Elsewhere, Shine Lawyers head of litigation and loss recovery Jan Saddler said her firm would welcome “any opportunity to enhance the outcomes” for clients and group members for class actions – to the extent that all stakeholders are heard.

“We are confident that Parliament will fully explore the pros and cons of this area of practice and recognise that class actions are the only way for people to take action to recover compensation when big business exploits the rights of everyday Australians, thereby endorsing this practice area as a meaningful and valuable pathway to justice for our clients and group members,” she said.

However, Parliament must, Ms Saddler noted, take the opportunity to hear from all stakeholders in class actions practices, including clients and group members.

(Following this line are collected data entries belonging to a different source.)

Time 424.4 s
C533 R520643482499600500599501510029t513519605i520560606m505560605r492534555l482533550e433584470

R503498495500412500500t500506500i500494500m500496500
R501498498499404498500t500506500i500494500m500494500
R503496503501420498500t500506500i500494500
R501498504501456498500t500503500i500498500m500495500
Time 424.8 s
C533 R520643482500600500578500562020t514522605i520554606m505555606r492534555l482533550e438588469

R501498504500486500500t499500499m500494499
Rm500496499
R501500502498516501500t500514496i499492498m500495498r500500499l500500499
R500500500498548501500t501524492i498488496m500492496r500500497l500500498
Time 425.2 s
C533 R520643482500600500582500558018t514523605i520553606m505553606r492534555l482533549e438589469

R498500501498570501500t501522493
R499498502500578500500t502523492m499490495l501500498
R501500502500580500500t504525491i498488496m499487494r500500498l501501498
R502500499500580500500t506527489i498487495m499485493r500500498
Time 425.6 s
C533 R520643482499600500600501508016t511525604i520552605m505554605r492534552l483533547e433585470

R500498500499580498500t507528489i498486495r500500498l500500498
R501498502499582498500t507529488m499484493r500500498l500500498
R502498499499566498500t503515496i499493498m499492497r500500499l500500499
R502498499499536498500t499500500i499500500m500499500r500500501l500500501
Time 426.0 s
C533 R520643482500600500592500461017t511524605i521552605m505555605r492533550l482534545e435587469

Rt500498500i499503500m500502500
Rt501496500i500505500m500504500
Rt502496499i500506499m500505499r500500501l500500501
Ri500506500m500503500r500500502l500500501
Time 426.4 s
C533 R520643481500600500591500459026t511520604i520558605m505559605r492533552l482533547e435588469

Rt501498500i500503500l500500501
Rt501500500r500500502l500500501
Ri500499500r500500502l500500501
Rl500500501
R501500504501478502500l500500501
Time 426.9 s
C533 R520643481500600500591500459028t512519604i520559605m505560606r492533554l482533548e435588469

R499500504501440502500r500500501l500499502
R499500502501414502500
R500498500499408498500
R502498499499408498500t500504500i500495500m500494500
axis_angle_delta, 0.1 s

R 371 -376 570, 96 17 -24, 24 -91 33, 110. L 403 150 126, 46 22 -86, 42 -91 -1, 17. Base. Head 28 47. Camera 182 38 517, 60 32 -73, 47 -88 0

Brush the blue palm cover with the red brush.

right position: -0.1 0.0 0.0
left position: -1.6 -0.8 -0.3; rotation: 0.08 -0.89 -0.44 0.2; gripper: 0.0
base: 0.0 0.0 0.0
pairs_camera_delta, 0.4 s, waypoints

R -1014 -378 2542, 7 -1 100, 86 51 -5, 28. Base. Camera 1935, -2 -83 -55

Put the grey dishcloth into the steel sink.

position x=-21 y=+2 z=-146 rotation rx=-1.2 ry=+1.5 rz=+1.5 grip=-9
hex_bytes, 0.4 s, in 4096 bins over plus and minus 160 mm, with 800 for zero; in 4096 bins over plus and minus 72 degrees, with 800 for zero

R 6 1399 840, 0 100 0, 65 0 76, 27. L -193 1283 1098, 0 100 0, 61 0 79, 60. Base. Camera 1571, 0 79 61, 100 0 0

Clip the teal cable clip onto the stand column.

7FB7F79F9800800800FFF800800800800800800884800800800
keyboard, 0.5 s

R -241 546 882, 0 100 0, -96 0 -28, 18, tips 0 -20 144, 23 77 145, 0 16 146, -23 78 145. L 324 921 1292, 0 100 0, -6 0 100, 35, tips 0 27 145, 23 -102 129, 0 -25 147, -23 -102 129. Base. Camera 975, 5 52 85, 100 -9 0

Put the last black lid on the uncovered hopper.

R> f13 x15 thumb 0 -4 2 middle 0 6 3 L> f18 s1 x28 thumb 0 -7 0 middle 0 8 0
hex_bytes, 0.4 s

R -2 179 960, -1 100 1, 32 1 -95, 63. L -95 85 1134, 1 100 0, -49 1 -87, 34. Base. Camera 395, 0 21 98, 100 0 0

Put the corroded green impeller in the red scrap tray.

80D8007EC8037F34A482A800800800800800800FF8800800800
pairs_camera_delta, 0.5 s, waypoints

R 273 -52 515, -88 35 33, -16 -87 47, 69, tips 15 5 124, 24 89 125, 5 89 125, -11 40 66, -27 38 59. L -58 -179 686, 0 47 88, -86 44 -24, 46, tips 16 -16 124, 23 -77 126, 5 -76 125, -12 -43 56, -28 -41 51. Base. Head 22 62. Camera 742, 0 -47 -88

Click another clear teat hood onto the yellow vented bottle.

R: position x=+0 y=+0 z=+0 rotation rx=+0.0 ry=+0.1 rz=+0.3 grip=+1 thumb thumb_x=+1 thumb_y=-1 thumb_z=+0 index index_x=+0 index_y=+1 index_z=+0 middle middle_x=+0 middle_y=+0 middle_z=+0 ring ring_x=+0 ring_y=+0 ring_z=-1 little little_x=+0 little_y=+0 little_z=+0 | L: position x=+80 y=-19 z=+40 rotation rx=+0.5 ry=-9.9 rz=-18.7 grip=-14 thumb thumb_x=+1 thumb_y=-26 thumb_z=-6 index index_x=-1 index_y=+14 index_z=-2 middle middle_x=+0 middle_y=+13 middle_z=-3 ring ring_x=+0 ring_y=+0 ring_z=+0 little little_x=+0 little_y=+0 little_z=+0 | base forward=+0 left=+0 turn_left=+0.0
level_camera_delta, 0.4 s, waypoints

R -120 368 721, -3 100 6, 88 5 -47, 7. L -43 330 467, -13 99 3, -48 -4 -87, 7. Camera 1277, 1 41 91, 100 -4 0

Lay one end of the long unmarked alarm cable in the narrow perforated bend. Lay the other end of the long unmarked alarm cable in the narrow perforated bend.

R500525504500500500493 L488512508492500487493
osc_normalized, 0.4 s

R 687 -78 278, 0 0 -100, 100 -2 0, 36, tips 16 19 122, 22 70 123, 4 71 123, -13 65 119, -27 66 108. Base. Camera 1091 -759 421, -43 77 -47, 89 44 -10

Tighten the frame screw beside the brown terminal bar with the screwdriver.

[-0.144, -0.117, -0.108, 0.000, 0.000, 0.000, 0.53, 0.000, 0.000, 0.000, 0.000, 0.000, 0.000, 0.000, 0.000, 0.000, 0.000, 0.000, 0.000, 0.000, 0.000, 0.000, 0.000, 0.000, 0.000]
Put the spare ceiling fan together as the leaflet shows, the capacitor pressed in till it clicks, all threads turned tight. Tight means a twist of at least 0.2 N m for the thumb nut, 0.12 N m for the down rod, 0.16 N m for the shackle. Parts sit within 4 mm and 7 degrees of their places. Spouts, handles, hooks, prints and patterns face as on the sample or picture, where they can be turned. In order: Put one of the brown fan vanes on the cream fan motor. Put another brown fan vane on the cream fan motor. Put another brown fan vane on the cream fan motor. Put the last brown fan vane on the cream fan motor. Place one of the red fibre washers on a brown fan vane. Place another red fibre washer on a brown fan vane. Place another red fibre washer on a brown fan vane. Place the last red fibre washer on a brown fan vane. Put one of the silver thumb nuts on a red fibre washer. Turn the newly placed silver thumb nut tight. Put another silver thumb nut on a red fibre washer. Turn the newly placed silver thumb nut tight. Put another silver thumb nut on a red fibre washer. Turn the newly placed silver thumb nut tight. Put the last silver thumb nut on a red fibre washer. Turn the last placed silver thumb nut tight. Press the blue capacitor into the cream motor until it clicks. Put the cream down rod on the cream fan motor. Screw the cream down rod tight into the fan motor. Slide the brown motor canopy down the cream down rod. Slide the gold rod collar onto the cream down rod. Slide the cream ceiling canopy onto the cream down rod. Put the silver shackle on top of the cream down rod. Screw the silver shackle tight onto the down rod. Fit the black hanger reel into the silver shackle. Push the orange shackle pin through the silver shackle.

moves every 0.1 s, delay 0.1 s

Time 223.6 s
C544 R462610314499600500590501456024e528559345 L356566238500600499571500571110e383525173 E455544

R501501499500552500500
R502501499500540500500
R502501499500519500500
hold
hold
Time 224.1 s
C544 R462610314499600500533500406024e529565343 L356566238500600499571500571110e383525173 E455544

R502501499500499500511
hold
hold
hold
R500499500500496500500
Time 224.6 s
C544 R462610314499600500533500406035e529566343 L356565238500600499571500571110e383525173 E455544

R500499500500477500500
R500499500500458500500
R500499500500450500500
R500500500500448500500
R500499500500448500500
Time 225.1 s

“We anticipate that if that is the approach taken by Parliament then we expect a positive outcome for our clients and group members. If, however, Parliament were only to listen to, and take account of the interests of big business, then that would be a dreadful outcome for all Australians and for our country, as it would effectively be a green light to big businesses succeeding over the rights of all Australians,” she said.

Over the course of the inquiry, plaintiff firms will have to remember, Ms Saddler continued, that they represent the interests of those “who do not have the means for taking action against big business”.

“Put simply, if plaintiff lawyers don’t speak up now and support their clients in speaking up, then there is a significant risk that the voice of big business will be heard to the detriment of not only our clients and group members, but the entire community,” she concluded.

“Our clients and group member experiences are always heartbreaking, but even the voice of one client and one group [member] is more powerful and much stronger than the collective voice of big businesses, because big businesses’ objectives are all about profit, whereas our clients and group members are only concerned about what is right for their situation, and the greater good.”

Mr Hardwick supported this, noting it will be “contributing constructively” to the inquiry so the committee is well informed about what’s at stake. 

“We’re realistic that there are key minds on the conservative side of politics that have long been made up on this one. But we also know Australians are unlikely to take kindly to corporations being freed up from the risk of being held accountable, particularly given that a large number of class actions commenced over the last 18 months have arisen from revelations made during the banking royal commission,” the firm submitted.